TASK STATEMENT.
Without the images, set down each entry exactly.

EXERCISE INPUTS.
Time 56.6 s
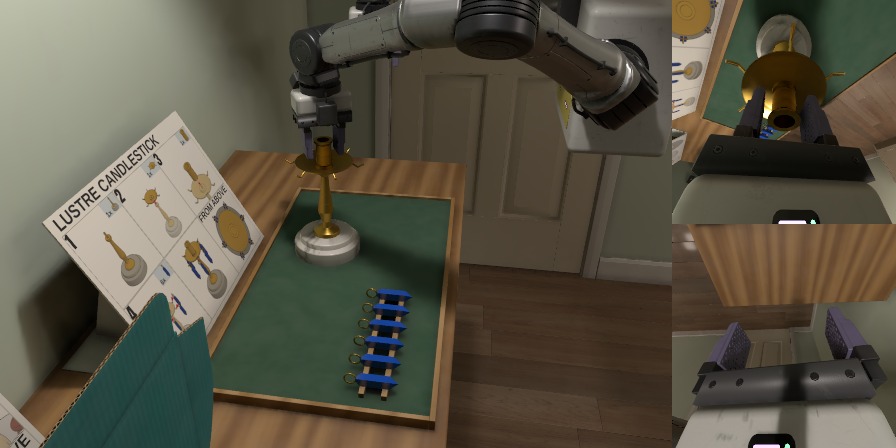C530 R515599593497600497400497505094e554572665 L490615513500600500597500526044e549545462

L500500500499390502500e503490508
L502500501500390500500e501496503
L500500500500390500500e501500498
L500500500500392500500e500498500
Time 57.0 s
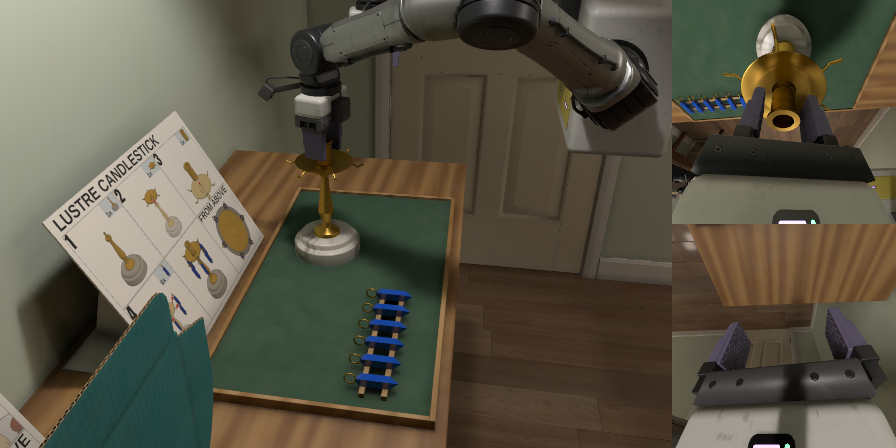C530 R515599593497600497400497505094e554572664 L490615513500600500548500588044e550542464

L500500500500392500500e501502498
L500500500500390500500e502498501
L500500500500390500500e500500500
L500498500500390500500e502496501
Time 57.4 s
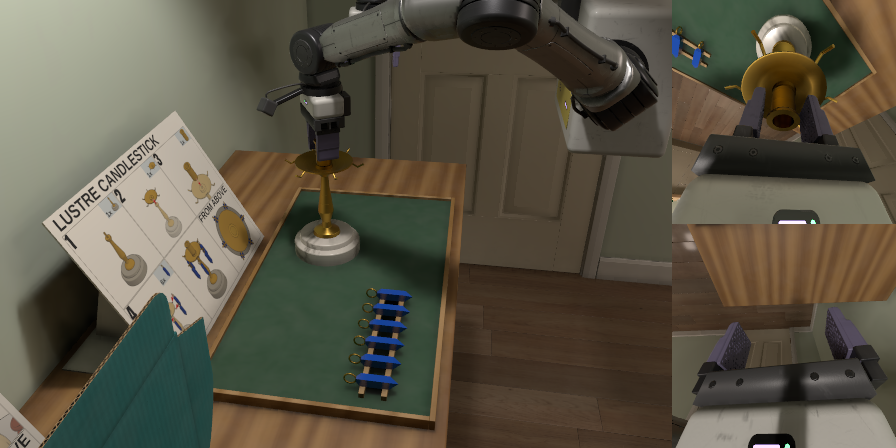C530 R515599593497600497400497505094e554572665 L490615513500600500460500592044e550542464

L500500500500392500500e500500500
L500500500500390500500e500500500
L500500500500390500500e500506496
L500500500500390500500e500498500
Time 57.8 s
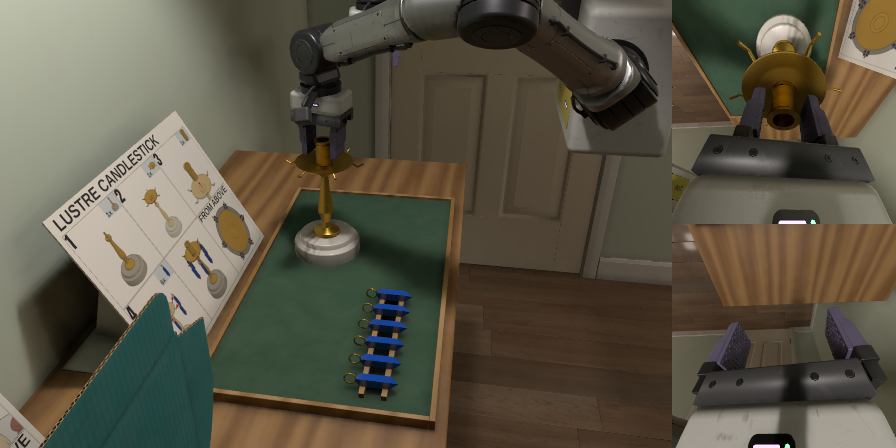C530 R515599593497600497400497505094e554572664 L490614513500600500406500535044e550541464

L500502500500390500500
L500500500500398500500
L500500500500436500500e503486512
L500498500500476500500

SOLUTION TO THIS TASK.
Time 56.6 s
C530 R515599593497600497400497505094e554572665 L490615513500600500597500526044e549545462

L500500500499390502500e503490508
L502500501500390500500e501496503
L500500500500390500500e501500498
L500500500500392500500e500498500
Time 57.0 s
C530 R515599593497600497400497505094e554572664 L490615513500600500548500588044e550542464

L500500500500392500500e501502498
L500500500500390500500e502498501
L500500500500390500500e500500500
L500498500500390500500e502496501
Time 57.4 s
C530 R515599593497600497400497505094e554572665 L490615513500600500460500592044e550542464

L500500500500392500500e500500500
L500500500500390500500e500500500
L500500500500390500500e500506496
L500500500500390500500e500498500
Time 57.8 s
C530 R515599593497600497400497505094e554572664 L490614513500600500406500535044e550541464

L500502500500390500500
L500500500500398500500
L500500500500436500500e503486512
L500498500500476500500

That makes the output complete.